DOJ's attorneys want another bite at the apple, this time before a full panel of six judges in what's known as an en banc hearing. The government is slated to file its reasons for requesting this hearing by Nov. 13.

Two of the four men Barboza wrongfully accused died in prison. Two others, Joseph Salvati and Peter Limone, are now in their late 70s and Limone faces trial next year on charges of bookmaking. A federal judge found the FBI knew the men were innocent of the '65 murder for many decades but did not share its information with state prosecutors who won the death penalty in the case. (The electric chair was banned in Massachusetts before the sentences could be carried out.)

The Justice Department's determination to drag out the case until Salvati and Limone are in nursing homes makes one lawyer in the case look pretty shrewd. Attorney John Cavicchi got the state to pay $500,000 last year to Roberta Werner, the widow of Louis Greco, in a deal requiring her to pay the money back if she wins the federal money.

(Other lawyers did not take part in any settlement negotiations with the state, contending that would only undercut their argument that the feds were to blame, not state prosecutors.)

Werner, of Boynton Beach, Fla., abandoned her sons with Greco under the pressures of his incarceration. He died in prison at age 78. Louis Jr. later commited suicide while Edward Greco is penniless and dying of cancer in state-funded care in New Orleans.

The government's reasons for continuing this terrible chapter in FBI history should make interesting reading.

Tuesday, October 13, 2009

Feds tighten the noose around ex-House Speaker Dimasi


A federal grand jury just handed up a superceding indictment today adding extortion to the list of charges against former Massachusetts House Speaker Salvatore DiMasi.

Federal prosecutors now contend DiMasi extorted $5,000 per month out of a software firm bidding for millions in state contracts. In the federal criminal codes that's called "extortion under color of official right." The once powerful speaker forced a pay-for-play scenario, the feds claim.

DiMasi apparently held up his end of the deal. He made sure $4.5 million for Canadian firm Cognos was earmarked in the state budget.

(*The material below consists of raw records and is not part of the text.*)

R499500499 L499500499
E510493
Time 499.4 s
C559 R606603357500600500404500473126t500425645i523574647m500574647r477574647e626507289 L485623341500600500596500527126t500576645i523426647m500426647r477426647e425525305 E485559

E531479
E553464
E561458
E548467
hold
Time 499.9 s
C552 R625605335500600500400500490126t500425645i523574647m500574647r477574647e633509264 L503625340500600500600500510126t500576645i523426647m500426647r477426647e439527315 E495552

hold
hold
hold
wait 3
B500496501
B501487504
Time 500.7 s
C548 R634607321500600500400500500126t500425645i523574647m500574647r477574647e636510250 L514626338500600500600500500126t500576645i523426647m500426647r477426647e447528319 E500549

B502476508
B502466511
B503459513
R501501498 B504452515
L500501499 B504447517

When Department of Education honchos complained that the earmark for software licensing was binding them to Cognos, DiMasi refused to drop the earmark, the indictment claims.

The deal also benefited two of DiMasi's longtime friends, who received $100,000 each in consulting fees from the company in 2006 and another $700,000 in 2007, the feds say.

The new charges also claim DiMasi had a hidden interest in his friend Richard "Dickie" Vitale's management company Genesis which sought contracts to manage state buildings. That "hidden" interest appears clear in e-mails between Vitale and another man who was part of the scheme (his identity was not revealed by the prosecutors). The e-mails are detailed in the indictment.

The new charges means DiMasi and friends will have to face a federal judge again and run the media gauntlet. The former speaker resigned in January and could face 20 years in prison if convicted.

Tuesday, September 22, 2009

WBZ catches Suffolk jail employees taking handicapped parking spots



A WBZ-TV investigation caught six Suffolk County Sheriff's Department employees parking in handicapped spaces outside the jail in downtown Boston. The scofflaws used fraudulent parking placards, taking parking from disabled people seeking care at the nearby Spaulding Rehabilitation Facility.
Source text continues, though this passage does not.